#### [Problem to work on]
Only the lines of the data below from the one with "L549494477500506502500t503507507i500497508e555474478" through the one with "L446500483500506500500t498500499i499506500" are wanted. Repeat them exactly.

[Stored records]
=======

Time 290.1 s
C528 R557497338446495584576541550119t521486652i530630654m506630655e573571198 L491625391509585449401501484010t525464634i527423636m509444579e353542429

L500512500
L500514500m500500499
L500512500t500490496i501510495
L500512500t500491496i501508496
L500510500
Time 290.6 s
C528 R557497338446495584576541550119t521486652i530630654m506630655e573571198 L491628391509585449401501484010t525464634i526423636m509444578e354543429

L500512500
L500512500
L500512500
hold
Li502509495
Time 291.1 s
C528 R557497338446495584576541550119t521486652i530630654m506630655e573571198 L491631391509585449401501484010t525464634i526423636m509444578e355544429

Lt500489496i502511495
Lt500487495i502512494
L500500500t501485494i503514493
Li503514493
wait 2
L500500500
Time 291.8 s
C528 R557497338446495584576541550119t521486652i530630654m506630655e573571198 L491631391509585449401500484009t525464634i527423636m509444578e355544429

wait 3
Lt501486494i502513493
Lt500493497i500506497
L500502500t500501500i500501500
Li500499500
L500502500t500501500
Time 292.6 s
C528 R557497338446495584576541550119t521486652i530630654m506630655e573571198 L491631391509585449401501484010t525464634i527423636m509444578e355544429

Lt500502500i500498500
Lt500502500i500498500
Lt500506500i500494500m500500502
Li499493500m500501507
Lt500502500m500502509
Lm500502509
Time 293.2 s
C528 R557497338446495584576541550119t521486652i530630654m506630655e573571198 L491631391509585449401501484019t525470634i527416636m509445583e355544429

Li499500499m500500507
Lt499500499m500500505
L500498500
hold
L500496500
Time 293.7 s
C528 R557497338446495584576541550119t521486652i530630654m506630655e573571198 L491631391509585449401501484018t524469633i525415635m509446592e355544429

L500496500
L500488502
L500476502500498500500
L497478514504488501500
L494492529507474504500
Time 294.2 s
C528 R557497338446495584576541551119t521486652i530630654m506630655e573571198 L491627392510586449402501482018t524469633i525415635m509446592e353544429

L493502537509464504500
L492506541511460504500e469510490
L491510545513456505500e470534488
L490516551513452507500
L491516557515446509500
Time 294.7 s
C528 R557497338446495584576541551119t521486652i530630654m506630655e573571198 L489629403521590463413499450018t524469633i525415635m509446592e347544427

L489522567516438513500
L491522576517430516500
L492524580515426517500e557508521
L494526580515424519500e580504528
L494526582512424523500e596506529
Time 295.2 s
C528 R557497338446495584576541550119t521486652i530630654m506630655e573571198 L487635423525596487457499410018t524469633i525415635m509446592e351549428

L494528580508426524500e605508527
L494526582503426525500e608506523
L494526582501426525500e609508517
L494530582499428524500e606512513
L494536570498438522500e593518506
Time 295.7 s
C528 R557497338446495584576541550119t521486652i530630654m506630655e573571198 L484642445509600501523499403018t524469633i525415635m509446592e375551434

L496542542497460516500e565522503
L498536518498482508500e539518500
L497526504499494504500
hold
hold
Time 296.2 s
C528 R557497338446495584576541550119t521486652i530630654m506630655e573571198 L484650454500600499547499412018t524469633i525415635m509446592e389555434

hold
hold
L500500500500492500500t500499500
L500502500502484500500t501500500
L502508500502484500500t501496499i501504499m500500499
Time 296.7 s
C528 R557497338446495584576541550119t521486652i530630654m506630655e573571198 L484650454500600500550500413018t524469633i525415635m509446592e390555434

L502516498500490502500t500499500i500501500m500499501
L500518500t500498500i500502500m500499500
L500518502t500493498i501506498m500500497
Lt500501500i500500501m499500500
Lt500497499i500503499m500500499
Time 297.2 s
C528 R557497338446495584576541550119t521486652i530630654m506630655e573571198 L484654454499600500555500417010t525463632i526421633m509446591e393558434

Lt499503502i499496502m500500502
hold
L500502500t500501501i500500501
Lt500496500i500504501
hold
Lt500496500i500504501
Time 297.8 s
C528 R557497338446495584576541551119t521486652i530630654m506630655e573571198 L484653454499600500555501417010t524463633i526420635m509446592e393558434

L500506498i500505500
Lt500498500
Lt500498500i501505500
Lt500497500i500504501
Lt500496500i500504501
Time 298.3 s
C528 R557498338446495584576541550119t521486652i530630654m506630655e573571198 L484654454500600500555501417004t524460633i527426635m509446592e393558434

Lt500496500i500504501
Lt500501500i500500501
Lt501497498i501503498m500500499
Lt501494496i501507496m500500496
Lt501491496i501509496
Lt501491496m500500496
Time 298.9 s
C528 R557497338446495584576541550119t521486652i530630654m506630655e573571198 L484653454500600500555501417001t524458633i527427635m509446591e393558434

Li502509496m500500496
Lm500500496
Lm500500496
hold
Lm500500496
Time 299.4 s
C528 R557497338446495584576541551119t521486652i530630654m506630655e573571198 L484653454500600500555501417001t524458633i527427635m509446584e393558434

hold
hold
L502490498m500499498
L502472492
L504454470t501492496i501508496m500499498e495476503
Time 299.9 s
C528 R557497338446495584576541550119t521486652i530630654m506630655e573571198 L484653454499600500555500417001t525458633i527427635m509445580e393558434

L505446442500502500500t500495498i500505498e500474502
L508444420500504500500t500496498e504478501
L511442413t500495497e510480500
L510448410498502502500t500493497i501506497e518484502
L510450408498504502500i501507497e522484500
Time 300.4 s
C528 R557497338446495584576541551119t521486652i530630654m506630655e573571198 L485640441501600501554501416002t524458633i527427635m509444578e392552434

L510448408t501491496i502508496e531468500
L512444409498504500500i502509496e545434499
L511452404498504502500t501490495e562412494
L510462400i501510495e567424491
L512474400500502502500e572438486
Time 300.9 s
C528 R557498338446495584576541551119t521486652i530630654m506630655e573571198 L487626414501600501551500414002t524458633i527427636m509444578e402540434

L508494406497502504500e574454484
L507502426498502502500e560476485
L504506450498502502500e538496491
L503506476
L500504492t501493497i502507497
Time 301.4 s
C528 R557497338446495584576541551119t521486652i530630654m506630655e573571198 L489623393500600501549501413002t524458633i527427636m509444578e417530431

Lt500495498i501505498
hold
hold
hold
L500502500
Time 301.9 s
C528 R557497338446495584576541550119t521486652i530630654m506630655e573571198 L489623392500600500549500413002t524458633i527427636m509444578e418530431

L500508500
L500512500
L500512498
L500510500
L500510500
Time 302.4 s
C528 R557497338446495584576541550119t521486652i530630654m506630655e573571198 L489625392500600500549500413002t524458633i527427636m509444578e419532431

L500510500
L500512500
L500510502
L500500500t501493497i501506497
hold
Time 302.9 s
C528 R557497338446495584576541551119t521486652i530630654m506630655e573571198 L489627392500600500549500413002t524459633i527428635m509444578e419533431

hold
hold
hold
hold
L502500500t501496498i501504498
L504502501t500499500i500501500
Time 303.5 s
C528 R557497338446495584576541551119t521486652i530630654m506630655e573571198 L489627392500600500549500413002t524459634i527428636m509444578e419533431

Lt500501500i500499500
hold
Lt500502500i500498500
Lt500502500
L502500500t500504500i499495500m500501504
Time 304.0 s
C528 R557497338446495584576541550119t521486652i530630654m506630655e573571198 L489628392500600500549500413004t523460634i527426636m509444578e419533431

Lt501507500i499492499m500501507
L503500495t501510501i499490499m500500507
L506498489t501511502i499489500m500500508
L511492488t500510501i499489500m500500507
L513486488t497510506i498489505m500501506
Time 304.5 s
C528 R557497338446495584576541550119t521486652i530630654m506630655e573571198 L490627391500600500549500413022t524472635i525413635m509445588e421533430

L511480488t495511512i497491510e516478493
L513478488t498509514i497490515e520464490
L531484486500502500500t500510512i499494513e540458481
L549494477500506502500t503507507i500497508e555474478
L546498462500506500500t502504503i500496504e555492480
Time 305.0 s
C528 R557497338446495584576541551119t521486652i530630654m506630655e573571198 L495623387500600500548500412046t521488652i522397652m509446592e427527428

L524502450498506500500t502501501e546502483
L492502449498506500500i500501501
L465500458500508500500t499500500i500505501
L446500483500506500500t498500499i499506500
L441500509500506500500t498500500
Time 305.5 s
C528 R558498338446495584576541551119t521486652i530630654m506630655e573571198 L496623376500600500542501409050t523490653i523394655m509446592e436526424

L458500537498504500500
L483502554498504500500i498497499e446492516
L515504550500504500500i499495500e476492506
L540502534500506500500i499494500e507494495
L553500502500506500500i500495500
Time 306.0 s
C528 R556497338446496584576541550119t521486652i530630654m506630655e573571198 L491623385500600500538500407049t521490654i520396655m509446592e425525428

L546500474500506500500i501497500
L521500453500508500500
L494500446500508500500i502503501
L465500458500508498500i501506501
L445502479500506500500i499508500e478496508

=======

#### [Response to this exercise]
L549494477500506502500t503507507i500497508e555474478
L546498462500506500500t502504503i500496504e555492480
Time 305.0 s
C528 R557497338446495584576541551119t521486652i530630654m506630655e573571198 L495623387500600500548500412046t521488652i522397652m509446592e427527428

L524502450498506500500t502501501e546502483
L492502449498506500500i500501501
L465500458500508500500t499500500i500505501
L446500483500506500500t498500499i499506500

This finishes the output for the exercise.